Les autorités électorales mexicaines ont annoncé mercredi qu'elles recompteraient le contenu de plus de la moitié des urnes utilisées lors de l'élection présidentielle de dimanche, après avoir découvert des incohérences dans le décompte des voix.
À l'Institut électoral fédéral (IEF), on assure que ce nouveau comptage ne changera rien à l'issue du scrutin, remporté par Enrique Peña Nieto. Avec plus de 38 % des voix, le candidat du Parti révolutionnaire institutionnel (PRI) a laissé son plus proche rival 6,5 points derrière.
Invoquant des irrégularités, le candidat de gauche Andres Manuel Lopez Obrador, arrivé deuxième, avait qualifié mardi ce résultat de « frauduleux » et refusé de reconnaître sa défaite. Il a demandé le recomptage de tous les bulletins de vote, mais l'IEF a fait savoir mercredi que les conditions fixées par le code électoral de 2007 n'étaient réunies que dans un peu plus de la moitié des bureaux de vote.
En vertu de ce texte, un nouveau dépouillement peut être demandé lorsque moins d'un point sépare les deux candidats arrivés en tête ou quand des « incohérences » sont constatées.
Les résultats définitifs du scrutin sont attendus jeudi. Sur la base des résultats d'ores et déjà communiqués par les trois quarts des bureaux de vote, recomptage compris, Peña Nieto était crédité mercredi de 39,2 % des voix, soit neuf points de plus qu'Obrador.
À l'élection de 2006, ce dernier, ancien maire de Mexico, avait aussi demandé un recomptage des voix après avoir perdu de peu l'élection présidentielle remportée par Felipe Calderon. Refusant de reconnaître sa défaite, il avait organisé de grandes manifestations qui avaient paralysé une bonne partie de la capitale pendant plusieurs semaines.
La victoire, dimanche, d'Enrique Peña Nieto consacre le retour au pouvoir du PRI, qui a été aux affaires de 1929 à 2000.
Cohue au supermarché
Depuis le début de la semaine, des images montrent de nombreux clients qui se précipitent dans les supermarchés de la chaîne Soriana pour échanger des cartes-cadeaux.
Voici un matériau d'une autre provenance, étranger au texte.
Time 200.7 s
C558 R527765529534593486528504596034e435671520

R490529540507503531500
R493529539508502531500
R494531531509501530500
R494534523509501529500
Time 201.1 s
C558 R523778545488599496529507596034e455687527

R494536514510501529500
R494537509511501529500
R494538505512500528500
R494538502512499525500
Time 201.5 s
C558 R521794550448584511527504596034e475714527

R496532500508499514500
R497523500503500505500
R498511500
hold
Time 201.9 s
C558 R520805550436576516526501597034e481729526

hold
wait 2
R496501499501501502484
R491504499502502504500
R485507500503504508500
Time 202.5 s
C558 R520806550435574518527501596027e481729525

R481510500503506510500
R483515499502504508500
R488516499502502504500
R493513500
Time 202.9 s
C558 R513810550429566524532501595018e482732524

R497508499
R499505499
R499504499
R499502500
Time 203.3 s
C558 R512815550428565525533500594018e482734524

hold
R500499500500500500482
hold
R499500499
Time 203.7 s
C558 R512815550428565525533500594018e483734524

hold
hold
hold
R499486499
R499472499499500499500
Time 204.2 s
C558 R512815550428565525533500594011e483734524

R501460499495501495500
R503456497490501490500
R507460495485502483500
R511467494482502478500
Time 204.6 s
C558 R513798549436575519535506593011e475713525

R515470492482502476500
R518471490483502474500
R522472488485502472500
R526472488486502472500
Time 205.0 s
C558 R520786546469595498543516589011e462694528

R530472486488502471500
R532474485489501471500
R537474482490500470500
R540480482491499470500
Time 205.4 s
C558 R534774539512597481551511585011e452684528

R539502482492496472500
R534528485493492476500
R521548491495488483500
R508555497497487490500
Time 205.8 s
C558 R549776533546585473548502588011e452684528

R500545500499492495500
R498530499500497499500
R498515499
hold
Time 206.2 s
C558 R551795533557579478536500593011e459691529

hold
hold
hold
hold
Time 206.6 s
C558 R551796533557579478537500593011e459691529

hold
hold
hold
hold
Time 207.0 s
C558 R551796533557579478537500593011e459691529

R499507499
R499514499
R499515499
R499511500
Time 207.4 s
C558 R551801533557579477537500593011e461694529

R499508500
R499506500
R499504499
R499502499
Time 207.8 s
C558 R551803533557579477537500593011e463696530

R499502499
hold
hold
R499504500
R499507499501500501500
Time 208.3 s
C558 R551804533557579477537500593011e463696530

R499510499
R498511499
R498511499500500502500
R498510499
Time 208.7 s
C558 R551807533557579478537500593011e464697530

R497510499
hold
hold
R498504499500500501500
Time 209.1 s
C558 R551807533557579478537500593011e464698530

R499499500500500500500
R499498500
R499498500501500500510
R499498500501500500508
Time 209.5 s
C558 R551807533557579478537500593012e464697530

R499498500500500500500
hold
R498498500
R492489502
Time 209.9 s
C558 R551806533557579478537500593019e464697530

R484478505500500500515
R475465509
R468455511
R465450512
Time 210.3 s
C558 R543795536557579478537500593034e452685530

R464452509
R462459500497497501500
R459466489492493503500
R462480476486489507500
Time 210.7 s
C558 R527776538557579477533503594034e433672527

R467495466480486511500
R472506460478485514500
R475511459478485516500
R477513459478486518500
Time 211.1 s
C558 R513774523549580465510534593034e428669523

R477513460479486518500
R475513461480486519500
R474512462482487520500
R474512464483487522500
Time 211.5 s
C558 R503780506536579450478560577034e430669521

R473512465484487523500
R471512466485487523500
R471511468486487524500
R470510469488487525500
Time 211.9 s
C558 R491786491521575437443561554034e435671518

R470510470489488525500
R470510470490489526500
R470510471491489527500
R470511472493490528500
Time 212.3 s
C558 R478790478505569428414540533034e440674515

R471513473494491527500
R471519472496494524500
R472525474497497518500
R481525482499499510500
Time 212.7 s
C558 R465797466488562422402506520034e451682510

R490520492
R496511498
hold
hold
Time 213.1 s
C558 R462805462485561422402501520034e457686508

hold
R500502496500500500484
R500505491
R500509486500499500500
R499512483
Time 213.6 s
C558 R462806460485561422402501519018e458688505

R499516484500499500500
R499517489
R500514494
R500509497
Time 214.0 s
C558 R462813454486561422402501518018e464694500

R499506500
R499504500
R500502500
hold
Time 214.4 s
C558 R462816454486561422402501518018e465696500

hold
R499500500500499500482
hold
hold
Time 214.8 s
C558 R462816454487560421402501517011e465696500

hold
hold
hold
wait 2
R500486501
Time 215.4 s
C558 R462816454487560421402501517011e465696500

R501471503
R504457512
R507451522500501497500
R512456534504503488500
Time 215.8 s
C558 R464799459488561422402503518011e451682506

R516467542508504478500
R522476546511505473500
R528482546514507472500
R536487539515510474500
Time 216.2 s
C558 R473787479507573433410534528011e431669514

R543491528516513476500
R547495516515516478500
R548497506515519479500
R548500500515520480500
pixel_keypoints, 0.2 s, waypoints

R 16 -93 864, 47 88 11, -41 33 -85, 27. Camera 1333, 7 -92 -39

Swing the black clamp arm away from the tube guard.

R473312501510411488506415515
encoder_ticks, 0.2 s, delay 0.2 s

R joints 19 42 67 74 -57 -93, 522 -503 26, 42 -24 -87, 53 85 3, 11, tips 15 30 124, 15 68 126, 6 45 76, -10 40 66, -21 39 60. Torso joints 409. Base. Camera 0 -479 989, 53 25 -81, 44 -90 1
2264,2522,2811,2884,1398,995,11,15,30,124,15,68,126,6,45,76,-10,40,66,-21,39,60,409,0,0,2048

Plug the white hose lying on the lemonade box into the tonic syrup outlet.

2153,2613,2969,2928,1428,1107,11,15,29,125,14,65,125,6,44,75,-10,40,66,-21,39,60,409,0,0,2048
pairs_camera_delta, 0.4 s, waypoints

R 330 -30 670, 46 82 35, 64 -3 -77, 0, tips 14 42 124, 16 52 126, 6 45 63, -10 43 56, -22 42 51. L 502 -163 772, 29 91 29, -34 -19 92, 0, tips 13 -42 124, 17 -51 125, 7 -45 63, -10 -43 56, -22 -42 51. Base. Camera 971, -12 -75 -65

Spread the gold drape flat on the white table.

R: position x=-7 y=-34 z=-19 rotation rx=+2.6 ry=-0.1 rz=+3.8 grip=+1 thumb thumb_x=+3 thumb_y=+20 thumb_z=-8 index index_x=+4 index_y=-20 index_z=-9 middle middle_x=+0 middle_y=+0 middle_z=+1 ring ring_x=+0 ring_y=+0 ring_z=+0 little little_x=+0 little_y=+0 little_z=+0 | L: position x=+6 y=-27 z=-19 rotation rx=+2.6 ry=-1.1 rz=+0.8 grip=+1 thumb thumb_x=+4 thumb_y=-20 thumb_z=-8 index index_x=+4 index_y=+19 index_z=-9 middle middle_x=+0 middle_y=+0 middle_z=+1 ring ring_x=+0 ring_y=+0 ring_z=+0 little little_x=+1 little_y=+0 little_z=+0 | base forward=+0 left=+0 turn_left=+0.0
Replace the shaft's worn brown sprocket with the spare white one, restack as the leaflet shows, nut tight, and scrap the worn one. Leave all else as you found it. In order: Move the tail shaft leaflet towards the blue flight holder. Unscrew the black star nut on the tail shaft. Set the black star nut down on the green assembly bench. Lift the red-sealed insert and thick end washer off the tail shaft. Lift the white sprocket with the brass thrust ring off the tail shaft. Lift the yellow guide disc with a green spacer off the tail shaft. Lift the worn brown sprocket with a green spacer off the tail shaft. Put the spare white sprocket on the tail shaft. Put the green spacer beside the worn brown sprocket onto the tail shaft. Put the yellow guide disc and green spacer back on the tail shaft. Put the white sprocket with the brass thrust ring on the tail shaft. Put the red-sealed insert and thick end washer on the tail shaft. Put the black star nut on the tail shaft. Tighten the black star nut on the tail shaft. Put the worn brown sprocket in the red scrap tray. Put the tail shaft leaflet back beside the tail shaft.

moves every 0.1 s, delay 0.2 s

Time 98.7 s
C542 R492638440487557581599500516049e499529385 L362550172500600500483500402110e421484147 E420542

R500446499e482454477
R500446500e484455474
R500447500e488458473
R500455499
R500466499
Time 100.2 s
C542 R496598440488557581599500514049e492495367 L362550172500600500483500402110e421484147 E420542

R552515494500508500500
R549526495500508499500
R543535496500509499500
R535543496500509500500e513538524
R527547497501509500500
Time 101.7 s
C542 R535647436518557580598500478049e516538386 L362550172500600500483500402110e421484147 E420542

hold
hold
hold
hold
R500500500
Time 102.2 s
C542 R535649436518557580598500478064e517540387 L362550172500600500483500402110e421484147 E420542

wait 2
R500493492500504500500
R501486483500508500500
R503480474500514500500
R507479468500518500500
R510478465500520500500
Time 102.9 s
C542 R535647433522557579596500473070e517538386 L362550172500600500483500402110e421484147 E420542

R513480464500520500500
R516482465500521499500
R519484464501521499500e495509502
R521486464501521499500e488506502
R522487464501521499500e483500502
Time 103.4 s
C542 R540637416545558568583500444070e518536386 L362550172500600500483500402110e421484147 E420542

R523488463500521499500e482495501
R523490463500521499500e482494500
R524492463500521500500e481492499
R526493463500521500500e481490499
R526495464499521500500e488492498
Le Parti de l'action nationale du président sortant Felipe Calderon a accusé l'équipe de M. Peña Nieto d'avoir acheté environ 9500 cartes-cadeaux pour une valeur totale de 71 millions de pesos (5,4 millions de dollars CAN) afin de les distribuer aux électeurs.
Plusieurs clients ont déclaré à des journalistes qu'ils avaient dû remettre une photocopie de leur carte d'électeur pour obtenir une carte-cadeau prépayée, supposément offerte par le PRI.
Le PRI et la chaîne Soriana ont nié toute irrégularité électorale.
En vertu de la loi mexicaine, donner des cadeaux aux électeurs n'est pas un crime, sauf si le cadeau a pour objectif de conditionner ou d'influencer le vote. Les violations de ces règles sont habituellement punies par des amendes, mais ne sont généralement pas un motif suffisant pour annuler une élection.
Une annulation peu probable
Selon Jose Antonio Crespo, un chercheur du Centre d'investigations et d'enseignement économiques (CIDE), l'affaire des carte-cadeaux sera réutilisée par la gauche pour tenter d'obtenir une annulation de la présidentielle.
Selon lui, le recomptage des voix aura peu de conséquences. Le recomptage bulletin par bulletin « ne changera rien parce que la moyenne arithmétique des incohérences est de 1,5 % au maximum ». Or, on est face en 2012 à un écart de 6 %, soit plus de trois millions de voix.¨
Par ailleurs, les reproches adressés au PRI concernant des budgets de campagne supérieurs à ce qui est prévu peuvent mener à des amendes, mais pas à une annulation.
Selon M. Crespo, il faut en vertu de la loi démontrer que dans 25 % des bureaux de vote il y a un achat de votes aboutissant à modifier l'écart entre le premier et le deuxième. « Ça va être compliqué, » souligne-t-il.
Il est cependant probable que les contestations se poursuivent pendant deux mois, jusqu'à la proclamation officielle des résultats le 6 septembre prochain par le Tribunal fédéral électoral.